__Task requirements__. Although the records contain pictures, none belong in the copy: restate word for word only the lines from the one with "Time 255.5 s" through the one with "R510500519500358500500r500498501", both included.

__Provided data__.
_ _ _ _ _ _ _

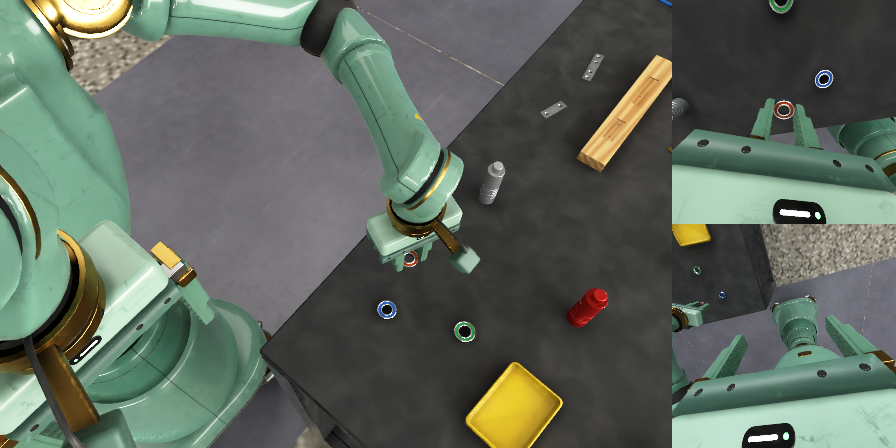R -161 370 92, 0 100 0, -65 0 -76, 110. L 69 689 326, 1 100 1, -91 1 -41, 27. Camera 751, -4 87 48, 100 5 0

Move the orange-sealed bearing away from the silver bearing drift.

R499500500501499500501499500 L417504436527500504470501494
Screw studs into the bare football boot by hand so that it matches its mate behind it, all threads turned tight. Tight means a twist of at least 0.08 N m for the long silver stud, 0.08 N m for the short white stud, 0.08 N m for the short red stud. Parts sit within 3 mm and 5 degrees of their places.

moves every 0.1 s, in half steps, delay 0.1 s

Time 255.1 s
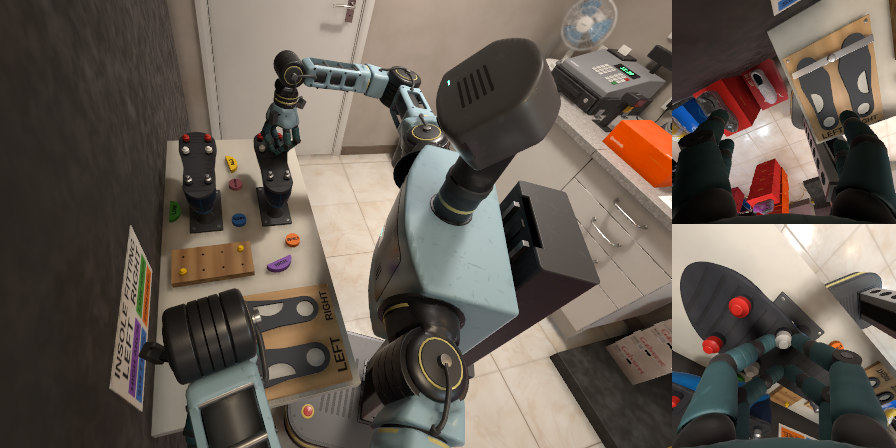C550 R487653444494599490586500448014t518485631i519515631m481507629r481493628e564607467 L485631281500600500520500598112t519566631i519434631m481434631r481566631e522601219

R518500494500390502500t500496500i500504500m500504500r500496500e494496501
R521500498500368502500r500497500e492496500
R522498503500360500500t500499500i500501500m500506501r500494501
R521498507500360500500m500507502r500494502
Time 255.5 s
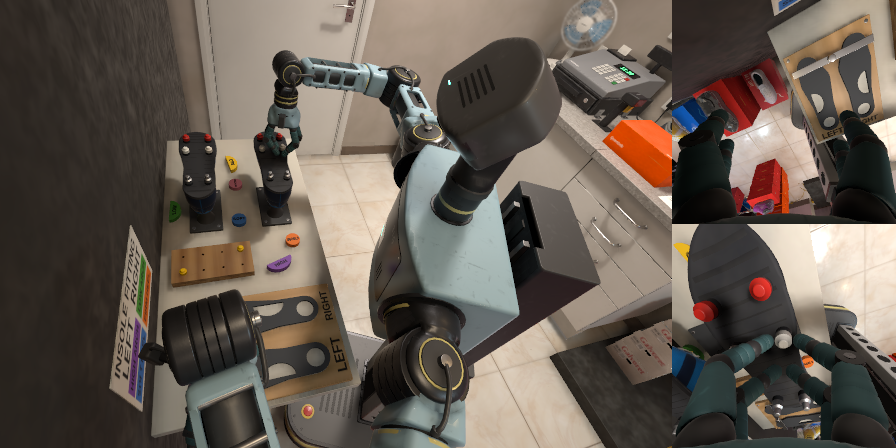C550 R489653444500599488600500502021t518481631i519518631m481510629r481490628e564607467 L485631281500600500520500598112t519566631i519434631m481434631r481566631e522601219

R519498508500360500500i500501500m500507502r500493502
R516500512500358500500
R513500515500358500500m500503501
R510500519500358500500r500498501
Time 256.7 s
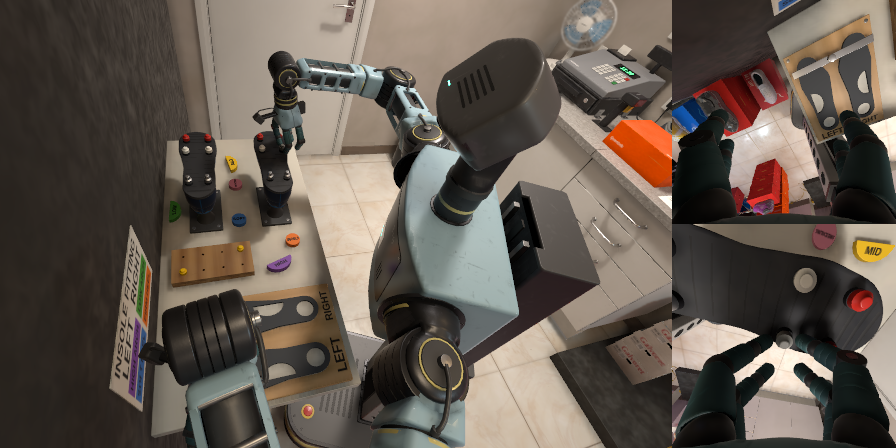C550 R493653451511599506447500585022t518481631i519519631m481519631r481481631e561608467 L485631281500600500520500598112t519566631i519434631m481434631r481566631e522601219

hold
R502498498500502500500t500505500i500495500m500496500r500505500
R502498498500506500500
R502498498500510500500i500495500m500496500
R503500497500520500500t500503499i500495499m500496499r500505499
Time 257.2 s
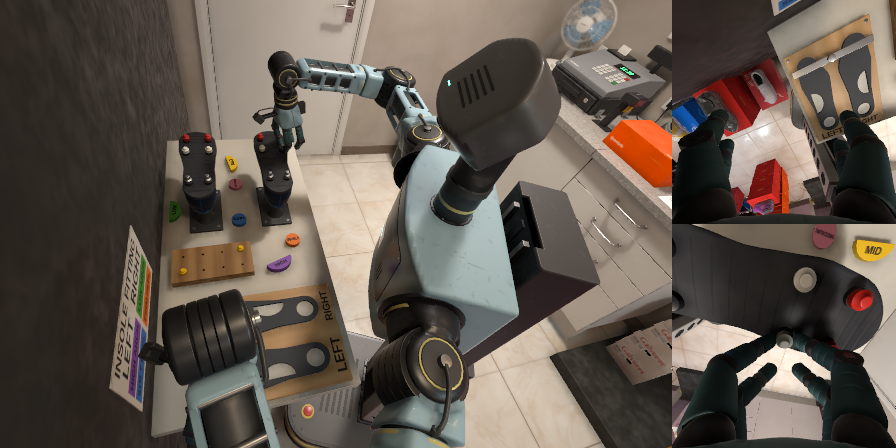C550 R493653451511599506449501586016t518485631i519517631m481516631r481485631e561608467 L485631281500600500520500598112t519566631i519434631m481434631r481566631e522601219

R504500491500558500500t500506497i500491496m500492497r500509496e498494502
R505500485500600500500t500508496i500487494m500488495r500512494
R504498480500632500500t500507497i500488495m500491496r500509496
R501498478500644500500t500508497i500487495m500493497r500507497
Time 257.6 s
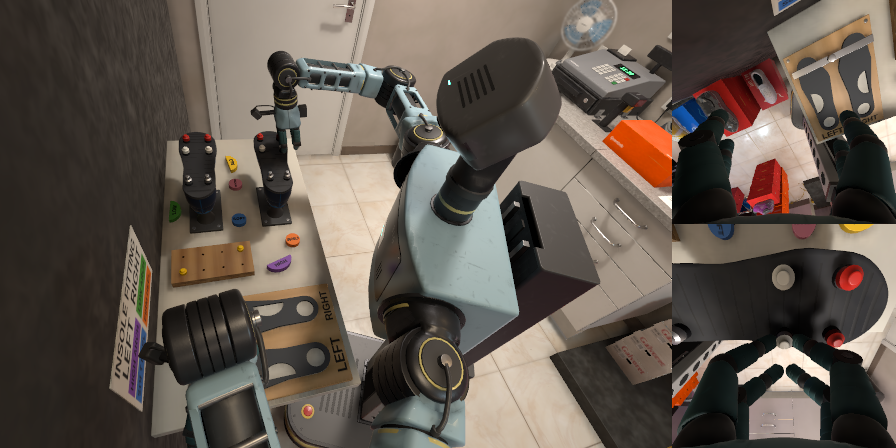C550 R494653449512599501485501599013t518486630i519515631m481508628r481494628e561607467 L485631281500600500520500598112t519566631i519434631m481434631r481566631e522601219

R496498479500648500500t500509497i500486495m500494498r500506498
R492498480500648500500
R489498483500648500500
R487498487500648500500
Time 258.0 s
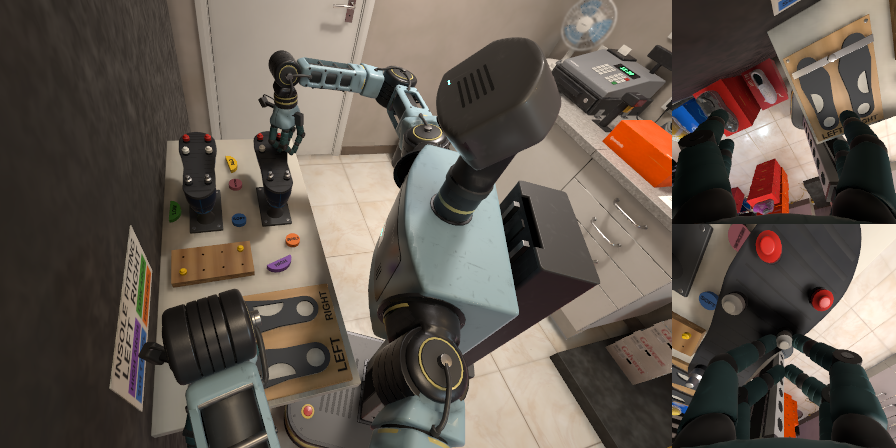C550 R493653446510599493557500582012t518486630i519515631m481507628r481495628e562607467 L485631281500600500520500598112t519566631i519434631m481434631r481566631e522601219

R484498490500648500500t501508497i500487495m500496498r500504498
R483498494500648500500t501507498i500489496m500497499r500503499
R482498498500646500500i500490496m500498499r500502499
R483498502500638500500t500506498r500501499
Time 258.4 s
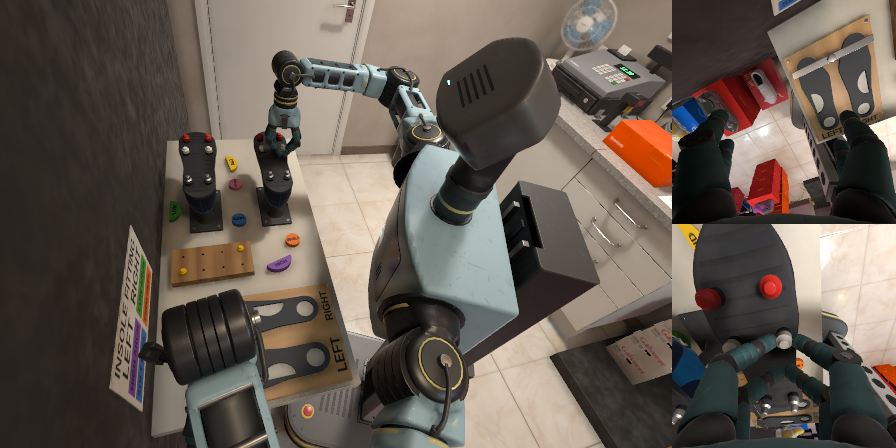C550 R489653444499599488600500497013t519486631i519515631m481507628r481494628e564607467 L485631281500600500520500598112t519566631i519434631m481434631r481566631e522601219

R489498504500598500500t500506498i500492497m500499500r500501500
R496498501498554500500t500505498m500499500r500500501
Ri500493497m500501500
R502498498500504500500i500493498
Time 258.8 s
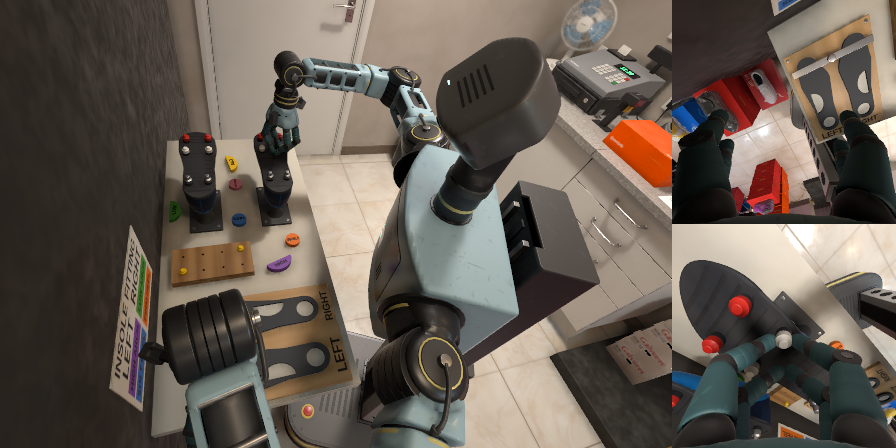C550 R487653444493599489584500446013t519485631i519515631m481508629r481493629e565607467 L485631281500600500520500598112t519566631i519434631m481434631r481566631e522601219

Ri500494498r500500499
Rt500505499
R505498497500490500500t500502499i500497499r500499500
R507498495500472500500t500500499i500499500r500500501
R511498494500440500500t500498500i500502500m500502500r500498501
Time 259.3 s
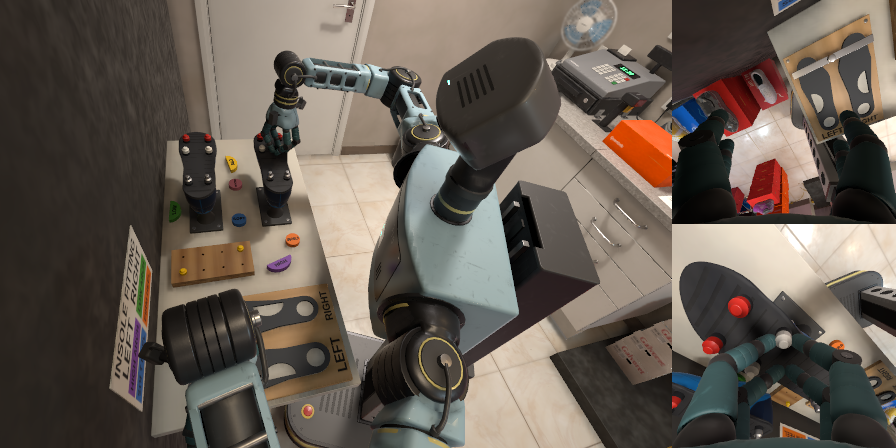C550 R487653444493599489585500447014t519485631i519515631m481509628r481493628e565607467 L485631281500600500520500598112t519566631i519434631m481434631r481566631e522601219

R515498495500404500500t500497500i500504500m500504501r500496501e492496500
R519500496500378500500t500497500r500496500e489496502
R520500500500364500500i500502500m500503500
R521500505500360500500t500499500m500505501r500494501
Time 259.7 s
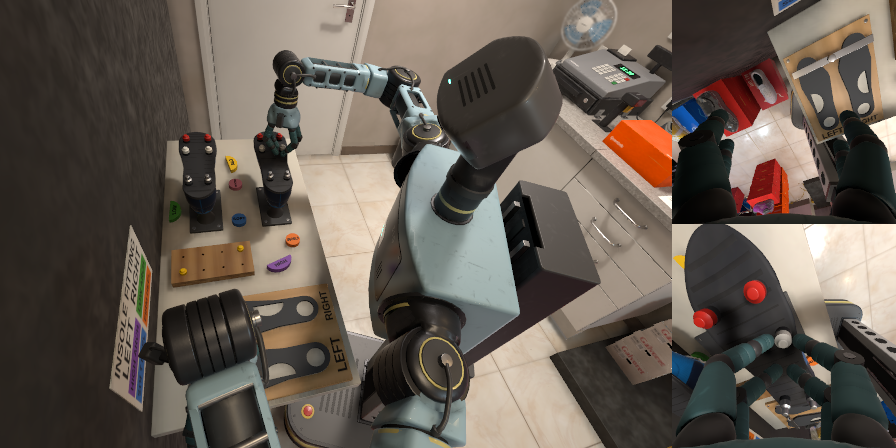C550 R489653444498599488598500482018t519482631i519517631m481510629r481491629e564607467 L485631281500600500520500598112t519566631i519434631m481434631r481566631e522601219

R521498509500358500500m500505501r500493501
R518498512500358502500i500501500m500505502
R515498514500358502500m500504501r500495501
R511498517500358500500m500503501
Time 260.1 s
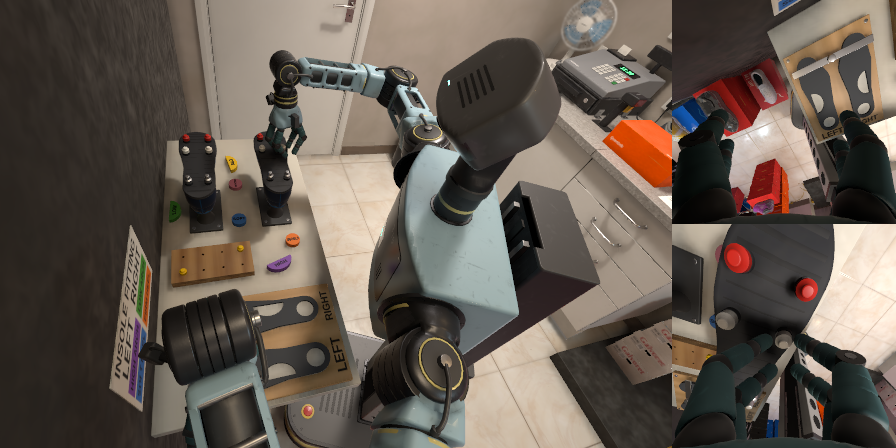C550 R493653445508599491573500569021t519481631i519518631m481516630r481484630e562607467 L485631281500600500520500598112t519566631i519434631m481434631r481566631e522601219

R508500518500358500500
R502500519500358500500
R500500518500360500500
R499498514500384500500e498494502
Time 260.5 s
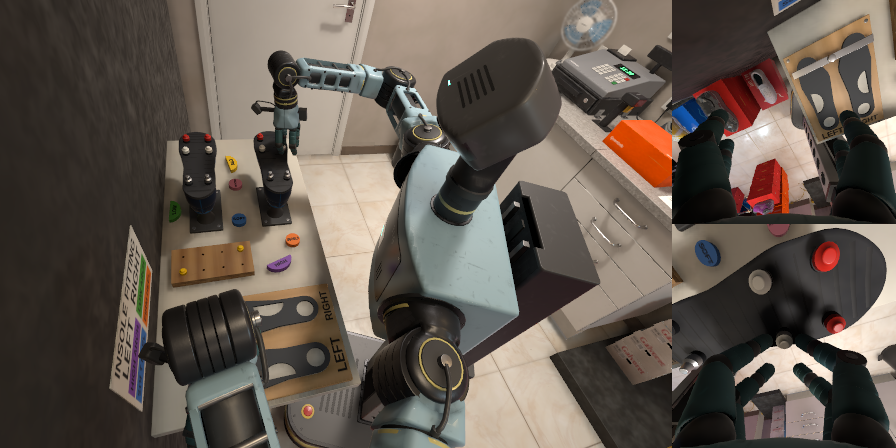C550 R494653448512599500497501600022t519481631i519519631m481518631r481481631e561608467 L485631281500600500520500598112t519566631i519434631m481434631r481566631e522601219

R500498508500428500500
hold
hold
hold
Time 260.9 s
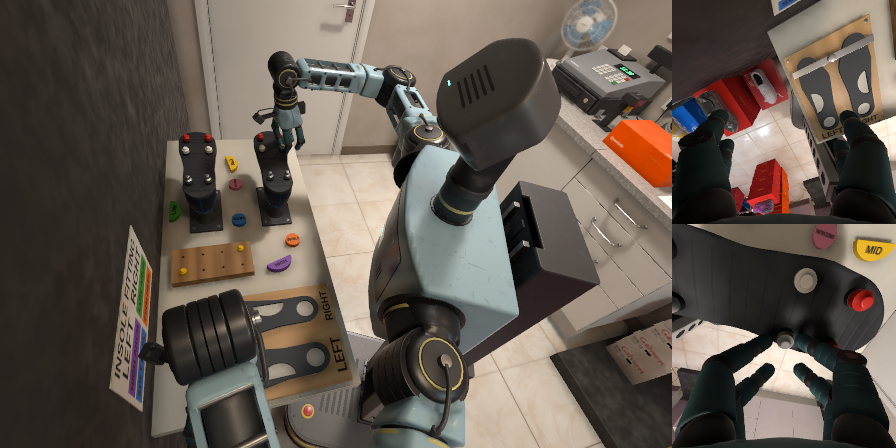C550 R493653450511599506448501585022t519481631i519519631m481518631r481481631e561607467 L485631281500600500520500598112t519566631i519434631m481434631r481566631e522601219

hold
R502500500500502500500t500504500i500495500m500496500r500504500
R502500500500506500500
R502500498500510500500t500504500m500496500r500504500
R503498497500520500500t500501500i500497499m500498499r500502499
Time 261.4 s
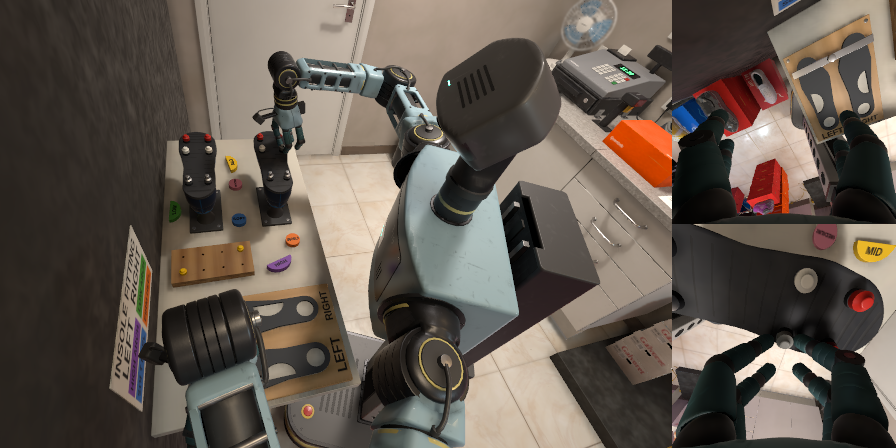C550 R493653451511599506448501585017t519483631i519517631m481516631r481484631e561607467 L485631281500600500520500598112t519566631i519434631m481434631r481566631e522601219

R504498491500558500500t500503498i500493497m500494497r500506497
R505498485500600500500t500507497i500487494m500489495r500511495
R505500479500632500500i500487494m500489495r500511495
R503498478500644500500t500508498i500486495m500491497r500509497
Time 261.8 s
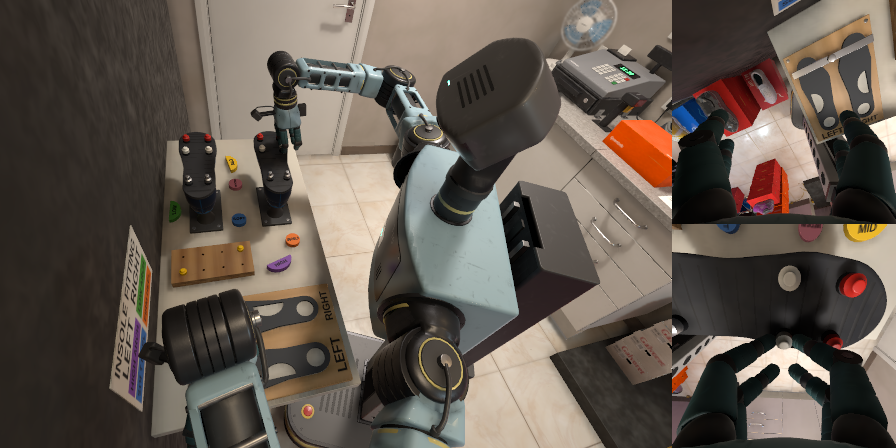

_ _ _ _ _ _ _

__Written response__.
Time 255.5 s
C550 R489653444500599488600500502021t518481631i519518631m481510629r481490628e564607467 L485631281500600500520500598112t519566631i519434631m481434631r481566631e522601219

R519498508500360500500i500501500m500507502r500493502
R516500512500358500500
R513500515500358500500m500503501
R510500519500358500500r500498501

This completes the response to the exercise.